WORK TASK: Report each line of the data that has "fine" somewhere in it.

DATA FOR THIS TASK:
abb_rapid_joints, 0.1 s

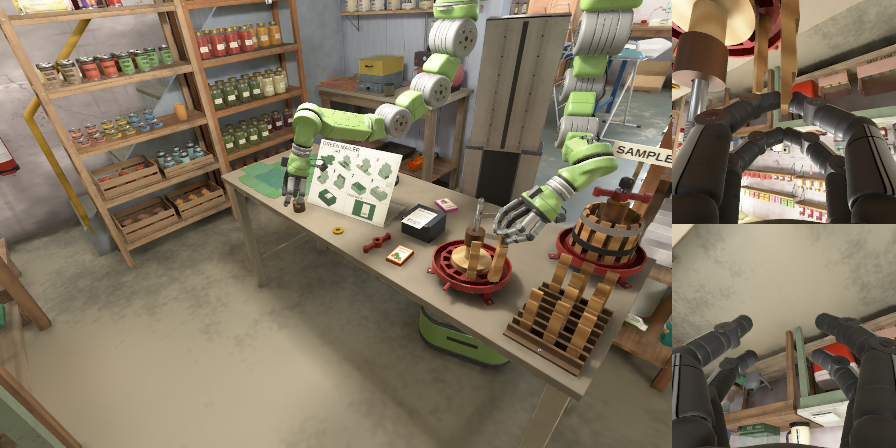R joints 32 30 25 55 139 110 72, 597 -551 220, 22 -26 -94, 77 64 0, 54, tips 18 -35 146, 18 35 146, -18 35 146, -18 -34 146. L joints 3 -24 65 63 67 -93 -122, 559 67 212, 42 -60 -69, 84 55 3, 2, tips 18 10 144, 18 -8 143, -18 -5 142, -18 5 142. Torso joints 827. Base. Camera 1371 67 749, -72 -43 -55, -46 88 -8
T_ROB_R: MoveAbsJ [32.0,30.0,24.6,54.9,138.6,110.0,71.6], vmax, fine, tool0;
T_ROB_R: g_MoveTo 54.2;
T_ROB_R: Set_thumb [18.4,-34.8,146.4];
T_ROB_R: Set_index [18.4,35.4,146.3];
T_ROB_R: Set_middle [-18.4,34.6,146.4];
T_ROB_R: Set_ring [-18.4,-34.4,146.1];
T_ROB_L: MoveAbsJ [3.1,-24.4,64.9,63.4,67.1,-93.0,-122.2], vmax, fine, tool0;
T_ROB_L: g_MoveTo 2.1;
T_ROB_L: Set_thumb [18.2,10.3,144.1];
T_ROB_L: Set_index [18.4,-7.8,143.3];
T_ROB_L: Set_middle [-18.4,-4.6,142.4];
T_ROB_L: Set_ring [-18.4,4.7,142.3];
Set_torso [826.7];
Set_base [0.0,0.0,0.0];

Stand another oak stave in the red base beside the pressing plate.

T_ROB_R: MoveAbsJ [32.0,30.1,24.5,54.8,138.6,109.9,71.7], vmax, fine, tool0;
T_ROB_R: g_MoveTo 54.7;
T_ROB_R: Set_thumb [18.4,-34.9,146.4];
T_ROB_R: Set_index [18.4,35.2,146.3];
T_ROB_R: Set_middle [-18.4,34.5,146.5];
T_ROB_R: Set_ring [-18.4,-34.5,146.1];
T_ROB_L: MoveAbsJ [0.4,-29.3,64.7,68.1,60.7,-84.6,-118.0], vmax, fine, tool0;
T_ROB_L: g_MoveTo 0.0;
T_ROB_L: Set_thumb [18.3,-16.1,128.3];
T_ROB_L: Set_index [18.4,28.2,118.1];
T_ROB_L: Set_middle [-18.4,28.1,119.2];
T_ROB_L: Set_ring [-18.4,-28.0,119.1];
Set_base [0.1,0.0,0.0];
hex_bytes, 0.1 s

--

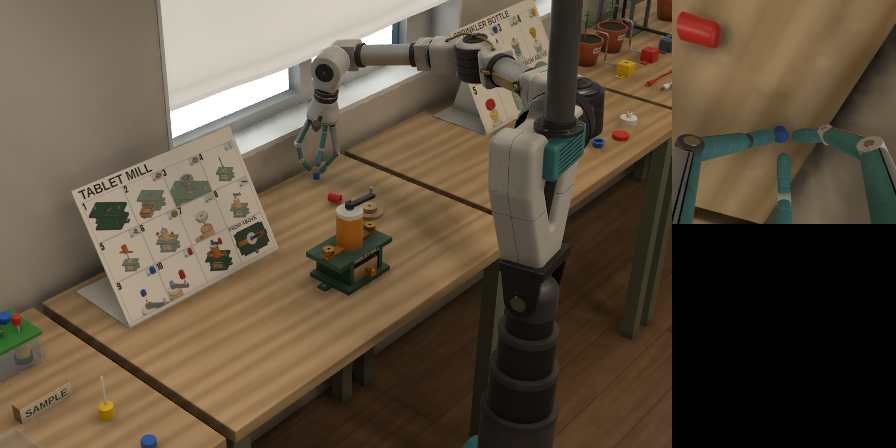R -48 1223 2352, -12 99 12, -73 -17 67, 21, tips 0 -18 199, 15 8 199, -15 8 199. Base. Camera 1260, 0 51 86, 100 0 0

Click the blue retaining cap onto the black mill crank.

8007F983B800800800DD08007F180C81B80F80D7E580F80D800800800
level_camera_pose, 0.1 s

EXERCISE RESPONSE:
T_ROB_R: MoveAbsJ [32.0,30.0,24.6,54.9,138.6,110.0,71.6], vmax, fine, tool0;
T_ROB_L: MoveAbsJ [3.1,-24.4,64.9,63.4,67.1,-93.0,-122.2], vmax, fine, tool0;
T_ROB_R: MoveAbsJ [32.0,30.1,24.5,54.8,138.6,109.9,71.7], vmax, fine, tool0;
T_ROB_L: MoveAbsJ [0.4,-29.3,64.7,68.1,60.7,-84.6,-118.0], vmax, fine, tool0;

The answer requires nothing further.